Objects On My Dresser, Phase 1: Pictorial Linguistics was the foundation for this multi-part project – an extensive series of works on paper that form a complex representation of Rapoport’s personality and history.

During a period where Rapoport was mourning the loss of her mother, she had extensive psychoanalytic conversations with psychiatric social worker Winefred De Vos about the 28 objects she’d collected on her bedroom dresser. The associations Rapoport had with these objects, and the web of subconscious, highly personal, and idiosyncratic meanings she’d discovered between them became the subject for an extensive series of drawings.
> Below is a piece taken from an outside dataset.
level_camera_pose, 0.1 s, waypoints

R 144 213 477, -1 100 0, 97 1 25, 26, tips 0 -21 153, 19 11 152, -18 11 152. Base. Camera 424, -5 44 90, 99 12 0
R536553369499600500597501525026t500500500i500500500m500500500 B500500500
Pictorial Linguistics represents Rapoport’s first active use of computer programming, which originated from her earlier aesthetic interest in computer printouts in her Yarn Drawing series (1976). Having studied the Fortran programming language, Rapoport was now using computers at the UC Berkeley Computing Labs to represent physical and relational properties of the objects, creating plotter printed graphs to create a quantitative self portrait. These data visualizations were incorporated into annotated drawings that also made use of solvent transferred images, colored typewriter, colored pencil, and collage.
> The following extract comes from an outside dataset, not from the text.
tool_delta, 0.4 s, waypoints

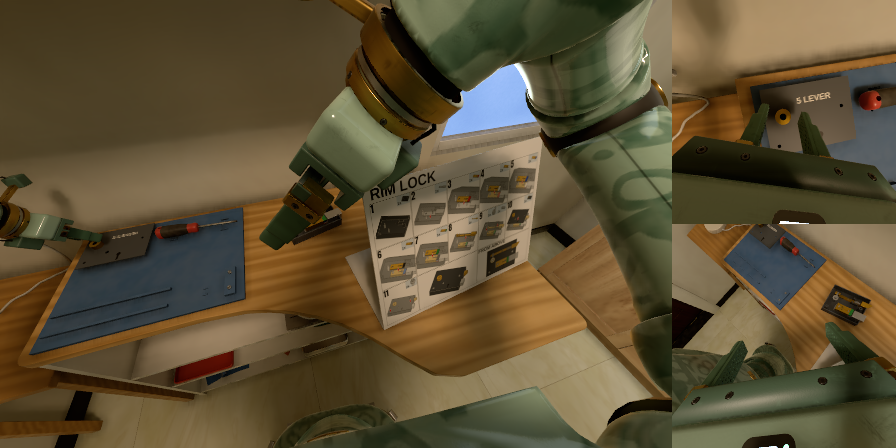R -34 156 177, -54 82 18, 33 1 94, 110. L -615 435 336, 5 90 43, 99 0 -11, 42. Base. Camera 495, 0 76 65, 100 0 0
Rapoport matched each of the objects on her dresser with a descriptive word, and a “correlative object”. For example, a gestural drawing by artist Nancy Genn was matched with the word “snakey” [sic], which was then correlated with a found image of sea snakes. These word/image correlations are a central feature of all subsequent phases of Objects On My Dresser. They are a sort of personal matrix, a system Rapoport used to discover truths about her own psyche.

Pictorial Linguistics was exhibited at Franklin Furnace, New York in 1979. The exhibition announcement reads, “In reevaluating a personal random set by a technological system, the artist discovered laws of her own behavior patterns. The format includes computer forms and plots – ritualistic symbols of our technological age.”